Painful dramas aside, the people in our family are ours for a lifetime, to live with, to learn from, and to enjoy the best we can. All too often, we don’t appreciate the goodness in these people that we see every day, and we take them for granted, like they’re part of the scenery. It’s a shame when we do not realize a family member’s ordinary preciousness until he or she is gone. There is so much more enjoyment to be had in our relationships if we consciously try to see the good in people and take the responsibility to clear out the buildup of irritation that gathers inside us from a series of disappointed expectations.

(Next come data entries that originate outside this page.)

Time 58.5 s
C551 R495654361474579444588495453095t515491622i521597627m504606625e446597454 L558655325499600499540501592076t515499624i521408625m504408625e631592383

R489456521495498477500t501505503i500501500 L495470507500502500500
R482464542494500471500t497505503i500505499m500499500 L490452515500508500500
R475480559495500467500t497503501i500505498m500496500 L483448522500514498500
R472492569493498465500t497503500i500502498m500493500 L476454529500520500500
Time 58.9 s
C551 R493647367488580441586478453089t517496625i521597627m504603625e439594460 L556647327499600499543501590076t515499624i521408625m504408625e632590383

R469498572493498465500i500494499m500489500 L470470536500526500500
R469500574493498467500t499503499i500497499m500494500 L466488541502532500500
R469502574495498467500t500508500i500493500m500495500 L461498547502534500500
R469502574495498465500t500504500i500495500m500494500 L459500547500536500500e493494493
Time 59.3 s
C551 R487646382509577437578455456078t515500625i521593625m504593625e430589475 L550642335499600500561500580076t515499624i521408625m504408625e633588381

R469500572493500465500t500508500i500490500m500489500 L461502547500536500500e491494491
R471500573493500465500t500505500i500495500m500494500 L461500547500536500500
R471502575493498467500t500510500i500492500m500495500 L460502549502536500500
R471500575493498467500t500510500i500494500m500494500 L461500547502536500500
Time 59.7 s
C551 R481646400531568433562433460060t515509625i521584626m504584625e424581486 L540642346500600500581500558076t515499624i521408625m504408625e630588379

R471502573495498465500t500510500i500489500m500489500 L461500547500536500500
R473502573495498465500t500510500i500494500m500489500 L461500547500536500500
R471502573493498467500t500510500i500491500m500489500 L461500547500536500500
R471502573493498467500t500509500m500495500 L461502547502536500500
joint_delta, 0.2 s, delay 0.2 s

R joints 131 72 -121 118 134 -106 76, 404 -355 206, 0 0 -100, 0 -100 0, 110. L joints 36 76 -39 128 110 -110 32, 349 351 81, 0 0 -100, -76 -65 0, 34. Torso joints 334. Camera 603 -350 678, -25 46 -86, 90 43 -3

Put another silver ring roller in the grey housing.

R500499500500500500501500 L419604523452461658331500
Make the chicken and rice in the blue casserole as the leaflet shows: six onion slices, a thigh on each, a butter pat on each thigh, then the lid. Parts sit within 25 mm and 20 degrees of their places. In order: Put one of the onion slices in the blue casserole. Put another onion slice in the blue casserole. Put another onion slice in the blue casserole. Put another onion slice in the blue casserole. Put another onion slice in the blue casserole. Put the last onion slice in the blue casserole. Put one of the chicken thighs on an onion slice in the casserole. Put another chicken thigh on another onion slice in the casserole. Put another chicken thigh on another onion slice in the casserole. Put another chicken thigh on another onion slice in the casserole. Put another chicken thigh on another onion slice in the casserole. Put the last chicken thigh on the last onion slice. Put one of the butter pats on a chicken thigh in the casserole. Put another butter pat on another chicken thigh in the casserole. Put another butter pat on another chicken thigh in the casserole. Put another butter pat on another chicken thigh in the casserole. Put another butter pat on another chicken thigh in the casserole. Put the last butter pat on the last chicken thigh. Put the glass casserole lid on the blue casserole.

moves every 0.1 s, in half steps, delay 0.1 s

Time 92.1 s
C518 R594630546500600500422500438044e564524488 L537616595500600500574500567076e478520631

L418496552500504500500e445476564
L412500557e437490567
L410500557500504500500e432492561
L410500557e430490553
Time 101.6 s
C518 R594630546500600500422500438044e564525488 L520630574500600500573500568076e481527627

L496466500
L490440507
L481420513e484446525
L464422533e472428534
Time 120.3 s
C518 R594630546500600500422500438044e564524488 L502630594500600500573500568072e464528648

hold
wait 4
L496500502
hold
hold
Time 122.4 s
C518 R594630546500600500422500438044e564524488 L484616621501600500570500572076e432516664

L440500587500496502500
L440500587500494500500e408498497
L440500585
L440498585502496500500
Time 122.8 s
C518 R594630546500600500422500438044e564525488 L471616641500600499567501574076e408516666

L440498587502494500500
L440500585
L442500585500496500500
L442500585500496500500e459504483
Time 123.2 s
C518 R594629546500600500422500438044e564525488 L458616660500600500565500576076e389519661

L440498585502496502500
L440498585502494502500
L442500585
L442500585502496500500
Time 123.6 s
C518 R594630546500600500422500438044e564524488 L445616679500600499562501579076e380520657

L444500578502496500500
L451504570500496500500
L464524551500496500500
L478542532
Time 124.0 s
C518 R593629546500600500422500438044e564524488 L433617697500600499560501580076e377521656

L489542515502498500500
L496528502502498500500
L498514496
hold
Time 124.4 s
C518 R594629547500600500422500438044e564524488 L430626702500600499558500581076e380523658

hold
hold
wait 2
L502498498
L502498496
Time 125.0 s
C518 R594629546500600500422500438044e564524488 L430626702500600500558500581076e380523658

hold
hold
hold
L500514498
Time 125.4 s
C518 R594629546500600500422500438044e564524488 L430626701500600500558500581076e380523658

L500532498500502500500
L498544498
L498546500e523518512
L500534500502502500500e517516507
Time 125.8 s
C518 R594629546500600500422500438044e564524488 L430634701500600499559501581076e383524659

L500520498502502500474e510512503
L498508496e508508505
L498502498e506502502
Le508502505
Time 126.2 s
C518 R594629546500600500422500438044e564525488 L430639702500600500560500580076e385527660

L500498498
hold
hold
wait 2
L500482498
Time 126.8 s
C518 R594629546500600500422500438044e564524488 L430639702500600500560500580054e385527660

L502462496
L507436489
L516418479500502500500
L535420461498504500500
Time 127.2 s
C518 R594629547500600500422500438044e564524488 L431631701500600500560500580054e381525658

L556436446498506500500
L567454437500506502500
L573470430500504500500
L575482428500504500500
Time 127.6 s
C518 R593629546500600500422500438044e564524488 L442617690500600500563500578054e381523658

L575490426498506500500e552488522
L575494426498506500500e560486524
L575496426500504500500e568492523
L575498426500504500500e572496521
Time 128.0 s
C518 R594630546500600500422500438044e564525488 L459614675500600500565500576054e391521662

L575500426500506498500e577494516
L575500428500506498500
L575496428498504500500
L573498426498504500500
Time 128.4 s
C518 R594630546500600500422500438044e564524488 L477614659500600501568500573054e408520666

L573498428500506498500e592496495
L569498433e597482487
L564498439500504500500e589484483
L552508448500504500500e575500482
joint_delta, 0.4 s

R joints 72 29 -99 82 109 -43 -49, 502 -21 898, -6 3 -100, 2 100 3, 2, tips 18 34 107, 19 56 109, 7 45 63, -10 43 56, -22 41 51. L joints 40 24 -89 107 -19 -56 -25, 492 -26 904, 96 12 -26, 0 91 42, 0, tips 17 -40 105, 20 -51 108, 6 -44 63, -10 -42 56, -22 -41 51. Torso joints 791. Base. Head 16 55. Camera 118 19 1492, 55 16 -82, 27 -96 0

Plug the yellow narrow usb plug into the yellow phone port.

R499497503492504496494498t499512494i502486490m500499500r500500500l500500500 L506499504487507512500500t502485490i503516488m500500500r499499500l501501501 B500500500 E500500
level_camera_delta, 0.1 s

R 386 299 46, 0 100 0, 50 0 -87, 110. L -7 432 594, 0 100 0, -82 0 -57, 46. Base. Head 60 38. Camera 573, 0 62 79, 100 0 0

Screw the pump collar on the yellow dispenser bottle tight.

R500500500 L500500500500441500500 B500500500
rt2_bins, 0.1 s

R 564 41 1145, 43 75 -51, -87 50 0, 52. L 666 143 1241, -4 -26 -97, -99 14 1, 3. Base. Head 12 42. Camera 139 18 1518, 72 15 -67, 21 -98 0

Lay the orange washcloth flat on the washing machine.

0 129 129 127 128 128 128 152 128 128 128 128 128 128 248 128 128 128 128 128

I am so thankful that I managed to forgive and heal my relationship with my father, which was the most painful relationship I’ve ever had with anyone. He was a practicing alcoholic until I was fourteen. I was the oldest child, and in some ways I took the brunt of that family disease. I don’t need to tell you the whole sorry tale, but in essence, I needed to forgive him for four big things: (1) he was not present for me as an individual because he was drinking and I was one of many children; (2) one time in a drunken blackout, he was very inappropriate with me; (3) he once failed to protect me from harm, and I got very hurt; and (4) after he got sober through Alcoholics Anonymous, he never made amends to me for any of his failings as a father during his drinking years. I worked in a treatment center for a long time and felt that I knew these amends were an important part of the Twelve-Step recovery process. What kind of shoddy program are you working, anyway? I fumed.

For twenty-five years, I hated my father, and my discomfort with him caused me to stay away from my family for a long time. My long-held negative feelings toward him alienated me from my siblings as well. None of them shared my history with him, and they could not understand my negativity toward the sweet, positive guy everyone knew and admired in the present time. When I did come home for a visit, the tension between my father and me was so thick you could cut it with a knife. "Why does Mary hate us?" my youngest sister asked once, after I left.

My father sighed and said to his plate of meat and potatoes, "She doesn’t hate you, honey; it’s me that she hates."

It took several distinct chunks of forgiveness work, which spanned a period of about five years, to completely heal this broken relationship. My wounds ran the gamut from intense rage about being mistreated while he was still drinking to extremely tender feelings of abandonment and the vague and desolate feeling that my father didn’t like or respect me. I did all of this work privately, as my father had made it clear to me that he was unable to talk about my emotional issues directly. He couldn’t do that with anyone but a few guys in AA. So I had to forgive him for that too.

Each portion of forgiveness that I completed brought new strength and detachment to me and my story. As I healed, a calm, clear flow of unconditional love began to grow between my father and me. Step by baby step, we awkwardly sought ways to connect with each other in sincere goodwill during the last five years of his life. We found our peace with each other in simple moments: watching a basketball game on television or taking an autumn walk around the neighborhood, our conversations and our silences growing increasingly natural. He managed to show me in shy, indirect ways that he did like and respect me, like the time when he grabbed my hand in his arthritic one and squeezed it as I walked by his chair while packing to go to the airport. He couldn’t look at me, and he didn’t say anything—just a quick, intense squeeze, his eyes still riveted on the ever-present newspaper. But what a warm flood of love enveloped me for a moment! By the time he died, our relationship was truly resolved, and my grief for him was soft and easy.